Perundingan terhenti sejak Ebrahim Raisi terpilih sebagai presiden Iran melalui pemilu pada Juni.
Raisi diperkirakan akan mengambil sikap keras ketika pembicaraan soal pakta nuklir Iran kembali digulirkan di Wina.
Enam putaran perundingan sejauh ini dilakukan secara tidak langsung.
Sebagian besar diplomat Eropa berhubungan bolak-balik dengan pejabat-pejabat AS dan Iran karena Iran tidak mau melakukan kontak langsung dengan AS.
Di Washington, juru bicara Departemen Luar Negeri AS Ned Price mengatakan AS berharap Iran akan kembali dengan itikad baik serta siap untuk berunding.
Berdasarkan pakta nuklir Iran, yang secara resmi bernama Joint Comprehensive Plan of Action (JCPOA), Iran harus membatasi program nuklirnya sebagai imbalan atas pelonggaran sanksi-sanksi dari AS, Uni Eropa, dan PBB.

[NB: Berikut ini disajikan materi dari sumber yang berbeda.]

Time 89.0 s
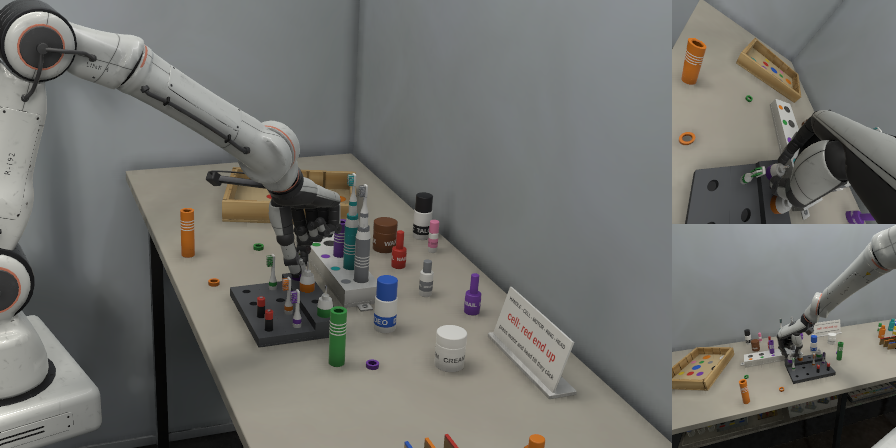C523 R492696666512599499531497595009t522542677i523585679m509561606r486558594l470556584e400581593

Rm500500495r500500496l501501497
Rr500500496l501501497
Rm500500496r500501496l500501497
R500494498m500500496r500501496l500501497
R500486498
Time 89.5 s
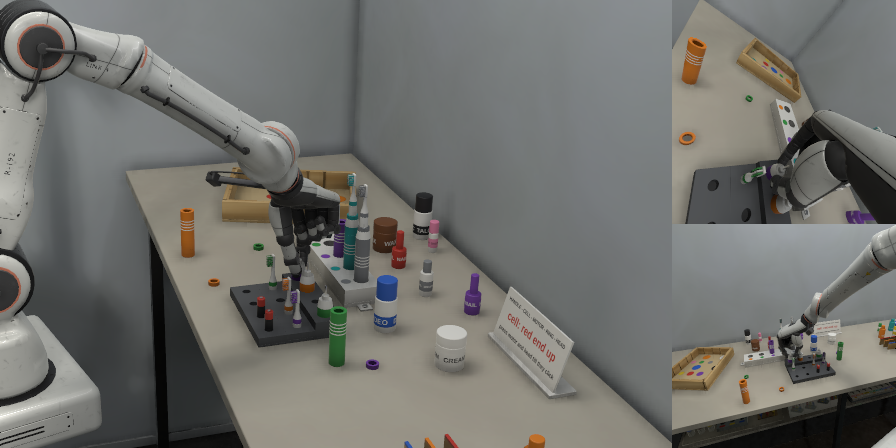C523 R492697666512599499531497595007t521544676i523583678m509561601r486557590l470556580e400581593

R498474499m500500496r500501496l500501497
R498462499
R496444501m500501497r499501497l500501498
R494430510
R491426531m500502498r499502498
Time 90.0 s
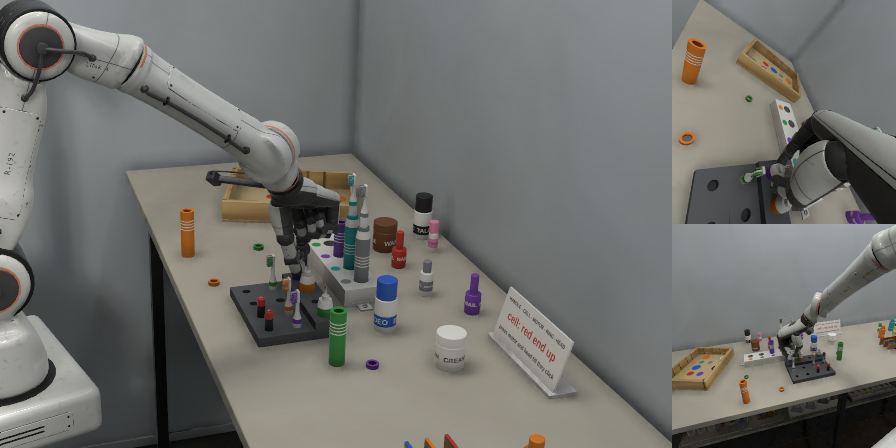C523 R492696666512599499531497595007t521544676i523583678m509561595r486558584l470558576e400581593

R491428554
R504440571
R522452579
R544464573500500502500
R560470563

Sebelumnya pada Rabu, sekretaris Dewan Keamanan Nasional Tertinggi Iran mengindikasikan bahwa perundingan untuk menghidupkan kembali kesepakatan nuklir tersebut akan gagal, kecuali kalau Presiden AS Joe Biden bisa menjamin bahwa pemerintahannya tidak akan lagi meninggalkan pakta itu.